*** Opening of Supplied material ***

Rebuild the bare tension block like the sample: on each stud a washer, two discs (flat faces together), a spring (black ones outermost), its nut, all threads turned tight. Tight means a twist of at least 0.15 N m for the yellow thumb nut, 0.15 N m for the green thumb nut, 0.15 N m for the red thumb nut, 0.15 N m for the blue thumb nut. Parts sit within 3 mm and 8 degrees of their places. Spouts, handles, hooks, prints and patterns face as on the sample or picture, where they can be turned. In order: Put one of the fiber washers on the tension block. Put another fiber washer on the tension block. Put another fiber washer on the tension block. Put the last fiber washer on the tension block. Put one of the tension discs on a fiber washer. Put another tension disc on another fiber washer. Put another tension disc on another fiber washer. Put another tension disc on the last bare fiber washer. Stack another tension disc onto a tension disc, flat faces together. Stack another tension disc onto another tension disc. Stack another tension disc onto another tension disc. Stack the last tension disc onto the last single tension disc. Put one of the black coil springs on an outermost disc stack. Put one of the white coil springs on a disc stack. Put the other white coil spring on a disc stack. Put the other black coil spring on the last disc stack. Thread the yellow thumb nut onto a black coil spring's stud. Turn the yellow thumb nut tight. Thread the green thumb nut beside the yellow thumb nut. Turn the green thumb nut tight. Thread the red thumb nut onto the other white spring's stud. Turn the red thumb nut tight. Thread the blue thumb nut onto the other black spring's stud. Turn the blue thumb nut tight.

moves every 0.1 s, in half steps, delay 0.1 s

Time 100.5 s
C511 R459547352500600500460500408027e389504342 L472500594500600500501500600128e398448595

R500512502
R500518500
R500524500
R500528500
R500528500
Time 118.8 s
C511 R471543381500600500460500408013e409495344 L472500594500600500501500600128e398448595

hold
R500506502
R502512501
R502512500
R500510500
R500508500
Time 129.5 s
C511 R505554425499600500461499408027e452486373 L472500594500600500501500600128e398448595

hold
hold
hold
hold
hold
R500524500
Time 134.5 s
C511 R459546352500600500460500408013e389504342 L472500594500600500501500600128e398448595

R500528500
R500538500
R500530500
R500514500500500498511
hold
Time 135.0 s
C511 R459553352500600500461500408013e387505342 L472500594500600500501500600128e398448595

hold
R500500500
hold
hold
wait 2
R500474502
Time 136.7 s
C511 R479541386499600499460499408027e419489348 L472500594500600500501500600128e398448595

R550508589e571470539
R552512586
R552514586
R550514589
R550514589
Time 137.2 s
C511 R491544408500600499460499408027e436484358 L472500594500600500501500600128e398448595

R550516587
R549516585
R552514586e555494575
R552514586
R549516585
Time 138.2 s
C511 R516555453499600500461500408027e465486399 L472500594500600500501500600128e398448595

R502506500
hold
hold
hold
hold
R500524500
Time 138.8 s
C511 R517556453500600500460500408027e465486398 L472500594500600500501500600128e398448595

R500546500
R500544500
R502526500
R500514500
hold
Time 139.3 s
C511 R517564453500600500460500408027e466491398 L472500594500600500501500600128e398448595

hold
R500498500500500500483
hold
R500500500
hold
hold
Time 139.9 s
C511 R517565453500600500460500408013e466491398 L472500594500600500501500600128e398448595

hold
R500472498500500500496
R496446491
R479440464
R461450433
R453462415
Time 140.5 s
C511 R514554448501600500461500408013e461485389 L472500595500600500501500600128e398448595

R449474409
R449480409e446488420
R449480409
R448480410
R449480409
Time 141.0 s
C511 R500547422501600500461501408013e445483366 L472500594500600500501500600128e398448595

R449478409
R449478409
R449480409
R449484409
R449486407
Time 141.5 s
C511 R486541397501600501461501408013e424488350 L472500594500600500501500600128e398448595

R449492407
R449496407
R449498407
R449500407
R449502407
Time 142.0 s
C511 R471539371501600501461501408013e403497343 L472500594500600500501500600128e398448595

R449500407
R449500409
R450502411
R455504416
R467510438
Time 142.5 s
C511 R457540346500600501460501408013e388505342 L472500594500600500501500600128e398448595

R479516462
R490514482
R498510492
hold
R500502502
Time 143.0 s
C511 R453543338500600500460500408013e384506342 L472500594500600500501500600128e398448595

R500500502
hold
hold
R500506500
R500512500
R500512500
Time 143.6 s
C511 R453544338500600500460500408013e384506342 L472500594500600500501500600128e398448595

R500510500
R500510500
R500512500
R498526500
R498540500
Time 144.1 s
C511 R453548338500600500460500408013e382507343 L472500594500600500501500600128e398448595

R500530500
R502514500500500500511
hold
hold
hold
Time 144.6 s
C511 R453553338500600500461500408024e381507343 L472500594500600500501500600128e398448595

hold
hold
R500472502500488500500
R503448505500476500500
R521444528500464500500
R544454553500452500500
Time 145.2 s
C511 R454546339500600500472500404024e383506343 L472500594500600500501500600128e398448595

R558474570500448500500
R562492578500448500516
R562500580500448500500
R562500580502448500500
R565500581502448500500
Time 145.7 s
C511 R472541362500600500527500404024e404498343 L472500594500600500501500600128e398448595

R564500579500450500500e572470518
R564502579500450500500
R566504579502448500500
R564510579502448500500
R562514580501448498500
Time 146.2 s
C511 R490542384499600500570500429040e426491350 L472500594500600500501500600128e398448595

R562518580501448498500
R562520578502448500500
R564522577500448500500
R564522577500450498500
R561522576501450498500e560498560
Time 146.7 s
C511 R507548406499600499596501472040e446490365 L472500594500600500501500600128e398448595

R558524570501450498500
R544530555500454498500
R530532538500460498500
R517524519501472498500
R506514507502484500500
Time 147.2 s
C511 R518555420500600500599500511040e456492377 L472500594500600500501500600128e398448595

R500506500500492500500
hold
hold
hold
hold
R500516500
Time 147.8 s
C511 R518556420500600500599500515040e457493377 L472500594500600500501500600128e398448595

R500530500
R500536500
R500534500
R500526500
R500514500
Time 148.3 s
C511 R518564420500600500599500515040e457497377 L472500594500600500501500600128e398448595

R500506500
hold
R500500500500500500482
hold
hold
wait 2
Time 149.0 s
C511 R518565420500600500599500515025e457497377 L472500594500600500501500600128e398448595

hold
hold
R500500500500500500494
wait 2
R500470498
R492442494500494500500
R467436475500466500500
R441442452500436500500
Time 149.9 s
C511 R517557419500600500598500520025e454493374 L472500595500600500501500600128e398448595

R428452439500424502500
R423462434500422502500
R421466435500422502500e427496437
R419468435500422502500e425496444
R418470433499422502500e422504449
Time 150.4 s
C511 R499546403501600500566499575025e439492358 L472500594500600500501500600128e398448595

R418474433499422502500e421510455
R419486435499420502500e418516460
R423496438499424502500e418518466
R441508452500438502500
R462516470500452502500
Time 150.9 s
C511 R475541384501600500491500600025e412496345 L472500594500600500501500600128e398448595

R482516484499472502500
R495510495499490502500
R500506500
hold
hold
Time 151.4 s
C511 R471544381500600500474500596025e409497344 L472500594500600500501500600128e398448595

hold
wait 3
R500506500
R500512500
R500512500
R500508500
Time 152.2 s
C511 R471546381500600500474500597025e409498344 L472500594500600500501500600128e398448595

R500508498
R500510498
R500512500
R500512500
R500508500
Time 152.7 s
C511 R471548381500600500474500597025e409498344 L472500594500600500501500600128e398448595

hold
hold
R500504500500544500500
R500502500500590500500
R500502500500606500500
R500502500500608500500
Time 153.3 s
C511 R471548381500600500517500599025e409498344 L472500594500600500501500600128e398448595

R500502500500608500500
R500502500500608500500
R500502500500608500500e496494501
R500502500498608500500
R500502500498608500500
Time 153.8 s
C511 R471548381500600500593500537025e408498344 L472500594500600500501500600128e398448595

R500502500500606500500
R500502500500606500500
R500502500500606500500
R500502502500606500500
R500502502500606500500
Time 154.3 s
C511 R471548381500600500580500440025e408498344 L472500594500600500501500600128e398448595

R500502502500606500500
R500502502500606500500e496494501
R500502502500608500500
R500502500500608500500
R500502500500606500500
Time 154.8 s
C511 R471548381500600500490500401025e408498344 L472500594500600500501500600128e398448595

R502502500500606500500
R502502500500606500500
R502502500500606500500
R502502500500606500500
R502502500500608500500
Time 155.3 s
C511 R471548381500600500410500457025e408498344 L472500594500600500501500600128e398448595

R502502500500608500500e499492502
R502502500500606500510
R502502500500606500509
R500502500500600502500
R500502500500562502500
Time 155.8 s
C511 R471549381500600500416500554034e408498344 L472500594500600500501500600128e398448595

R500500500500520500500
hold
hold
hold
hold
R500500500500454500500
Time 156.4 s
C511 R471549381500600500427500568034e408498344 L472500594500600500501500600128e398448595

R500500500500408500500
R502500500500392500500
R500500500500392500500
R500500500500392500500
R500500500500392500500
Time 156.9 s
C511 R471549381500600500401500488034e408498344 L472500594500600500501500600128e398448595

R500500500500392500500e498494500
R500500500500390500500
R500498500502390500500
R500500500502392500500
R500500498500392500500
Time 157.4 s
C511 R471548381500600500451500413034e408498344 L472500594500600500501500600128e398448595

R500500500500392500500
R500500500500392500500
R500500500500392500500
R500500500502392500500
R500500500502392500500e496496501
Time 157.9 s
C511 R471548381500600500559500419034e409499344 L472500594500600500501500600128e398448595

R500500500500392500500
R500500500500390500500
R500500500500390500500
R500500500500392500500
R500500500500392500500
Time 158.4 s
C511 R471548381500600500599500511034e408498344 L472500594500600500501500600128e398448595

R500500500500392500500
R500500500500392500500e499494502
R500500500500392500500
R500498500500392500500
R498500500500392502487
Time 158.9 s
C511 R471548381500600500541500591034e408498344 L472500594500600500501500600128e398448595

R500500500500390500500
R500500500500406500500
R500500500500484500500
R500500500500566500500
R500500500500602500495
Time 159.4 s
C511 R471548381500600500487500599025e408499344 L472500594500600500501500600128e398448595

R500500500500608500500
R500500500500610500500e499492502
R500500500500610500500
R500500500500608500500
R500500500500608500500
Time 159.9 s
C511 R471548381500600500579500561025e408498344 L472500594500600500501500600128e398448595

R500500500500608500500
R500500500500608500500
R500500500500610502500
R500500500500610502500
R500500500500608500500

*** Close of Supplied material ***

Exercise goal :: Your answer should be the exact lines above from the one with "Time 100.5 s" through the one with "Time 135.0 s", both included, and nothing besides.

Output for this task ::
Time 100.5 s
C511 R459547352500600500460500408027e389504342 L472500594500600500501500600128e398448595

R500512502
R500518500
R500524500
R500528500
R500528500
Time 118.8 s
C511 R471543381500600500460500408013e409495344 L472500594500600500501500600128e398448595

hold
R500506502
R502512501
R502512500
R500510500
R500508500
Time 129.5 s
C511 R505554425499600500461499408027e452486373 L472500594500600500501500600128e398448595

hold
hold
hold
hold
hold
R500524500
Time 134.5 s
C511 R459546352500600500460500408013e389504342 L472500594500600500501500600128e398448595

R500528500
R500538500
R500530500
R500514500500500498511
hold
Time 135.0 s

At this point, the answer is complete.